Por falar em médicos, o núcleo formado pelos doutores que cuidam da saúde de Tancredo Neves é extremamente importante para o desenvolvimento do filme. Mesclando personagens reais como Renault Ribeiro (Otávio Muller) e os cirurgiões Pinheiro Rocha (Leonardo Medeiros) e Henrique Pinotti (Paulo Betti); com outros baseados em figuras verdadeiras, são eles que ficam o tempo todo no centro da ação. E a personalidade destes pavões, homens orgulhosos de suas formações profissionais, é bem delineada. Desde o primeiro momento que entram em cena, nos é vendida a ideia de que o paciente poderia ter vivido mais, tomado posse e governado o Brasil, se não fosse uma série de decisões equivocadas. Uma autêntica guerra de egos os conduziu por este caminho errático e fez a democracia recém-nascida quase parar na UTI neonatal. Medeiros e Betti estão ótimos em seus papéis e, às vezes, até ofuscam um pouco a brilhante composição de personagem feita por Othon Bastos.
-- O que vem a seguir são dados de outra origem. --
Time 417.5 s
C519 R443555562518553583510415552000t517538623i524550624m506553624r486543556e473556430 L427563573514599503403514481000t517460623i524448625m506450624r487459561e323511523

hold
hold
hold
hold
É provável que O Paciente: O Caso Tancredo Neves seja recebido como comentários xoxos, avaliações medianas e olhado com certa desconfiança por aquela parcela do público que sempre espera algo mais. No entanto, como escrevi lá em cima, obras como estas são necessárias. Sergio Rezende, autor de trabalhos de época do quilate de “Guerra de Canudos” (1996), conseguiu nos transportar direto para aqueles anos 80. Para isto, a caracterização dos personagens (por meio da maquiagem e dos figurinos) e a direção de arte foram de suma importância. Todos estes aspectos são caprichados e feitos com esmero. Em tempos de eleições presidenciais, a tomada final, ao som de “Canção da América” e na voz de Milton Nascimento, pode soar piegas, parecer sentimentalista demais ou evocar um patriotismo barato. Contudo, prefiro acreditar que ela nos faz lembrar que houve um período, nem tão distante assim, em que acreditávamos em políticos e tínhamos uma gigantesca fé no futuro.

Desliguem os seus celulares e excelente diversão.